The Lawsuit
In 2020, several individuals and businesses filed a lawsuit, Braidwood Management v. Becerra, challenging the preventive services protection. The plaintiffs allege they were harmed by the ACA provision because they object to purchasing coverage that includes services they “do not want or need.” Most also oppose, on religious grounds, coverage of contraception and HIV prevention medicine (PrEP).
The legal challenge consists primarily of two constitutional arguments.1 First, plaintiffs claim that the members of USPSTF, ACIP, and HRSA count as “officers” under the Constitution. This means that they hold a continuous federal position through which they exercise significant authority, and so must be appointed by the president or a department head. Because they are not so appointed, coverage requirements based on their recommendations violate the Appointments Clause. Second, plaintiffs assert that the ACA gave broad discretion to these expert bodies but insufficient guidance about how to use it, in violation of a constitutional limitation on Congress’ power to delegate. While, historically, satisfying the “nondelegation doctrine” has been easy and the Supreme Court has not invoked it to invalidate a law since the 1930s, there are indications that the current Court is interested in strengthening the doctrine as a means of constraining federal agencies’ authority.
In September 2022, the judge ruled on the merits of these arguments, while reserving judgment about what relief plaintiffs might be entitled to. In the September decision, the judge agreed that members of the three expert bodies were not properly appointed and therefore, coverage mandates based on USPSTF recommendations violate the Appointments Clause. (Because ACIP and HRSA recommendations are subject to the approval of a properly appointed official — the HHS secretary — coverage requirements based on their recommendations pass muster.) The nondelegation claim was rebuffed, but perhaps only temporarily; the judge rejected it based on case law binding on his court, but pointed out that the Supreme Court appears receptive to the plaintiffs’ position.
A fundamental question left open in the September ruling was how plaintiffs’ harms should be remedied. One way to resolve the case would have been to craft a targeted remedy relieving plaintiffs from their alleged burdens. Last week, the court chose instead to go big, striking down on a nationwide basis the requirement to cover any service the USPSTF has recommended since the ACA’s enactment in 2010.
The Biden administration promptly filed a notice of appeal, and it is expected to ask for a stay of the judge’s order while the higher courts weigh the case.
Reduced Access to Care
If the decision is ultimately upheld, it will reduce access to care for tens of millions of people with commercial insurance, including employer-based coverage. Indeed, the recent ruling was based in part on the expectation that insurers would restrict access to preventive services if allowed to do so. High-value preventive services aren’t necessarily cost saving in the near term to the insurer or employer health plan that offers the benefit. In the absence of a federal requirement to cover such care without cost sharing, payers could and would reimpose financial barriers. They also would have greater flexibility to design plans that attract healthy consumers while discouraging enrollment by those with greater care needs.

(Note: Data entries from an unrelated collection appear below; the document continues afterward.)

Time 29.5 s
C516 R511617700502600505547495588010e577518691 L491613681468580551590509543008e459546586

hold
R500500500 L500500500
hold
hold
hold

Notably, the Texas decision doesn’t apply to USPSTF’s pre-ACA recommendations. This means care recommended prior to March 2010 would have to be covered — but not in a manner consistent with current evidence. All but two of USPSTF’s current (2023) “A” or “B” recommendations have been issued since 2010. Many of these recommendations update old ones, to reflect new evidence; others are brand new. The effect of the ruling is to tether the coverage requirement to an increasingly out-of-date list of services that reflects pre-2010 thinking. For example, insurers can decide to impose cost sharing on or exclude coverage of PrEP or certain pregnancy-related care because they were first recommended after 2010. Instead of being required to provide no-cost coverage of statins for populations at risk of cardiovascular disease (i.e., a current recommendation), insurers need only cover screenings for lipid disorders, an intervention USPSTF has since dubbed insufficient. Services that no longer have an “A” or “B” rating, such as screening teenagers for cervical cancer (USPSTF now recommends delaying screenings to age 21 and gives earlier interventions a “D” grade), would have to be covered free of charge to consumers. This misalignment — in stark contrast to the ACA’s requirement to cover “evidence-based items or services” — leaves consumers at risk of a bill when providers furnish services based on current best practices, likely dissuading many people from seeking care.
Looking Forward
The preventive services requirement is one of the most popular provisions of the Affordable Care Act. It increased uptake of preventive care, improving consumers’ health and financial well-being. The Texas decision would reverse that progress, leaving consumers at the mercy of insurers’ predominantly profit-driven coverage decisions. Yet as significant as this decision is, its ultimate impact could be far broader. While the latest ruling only affects USPSTF-recommended services, a much longer list remains at risk as the case works its way toward the Supreme Court.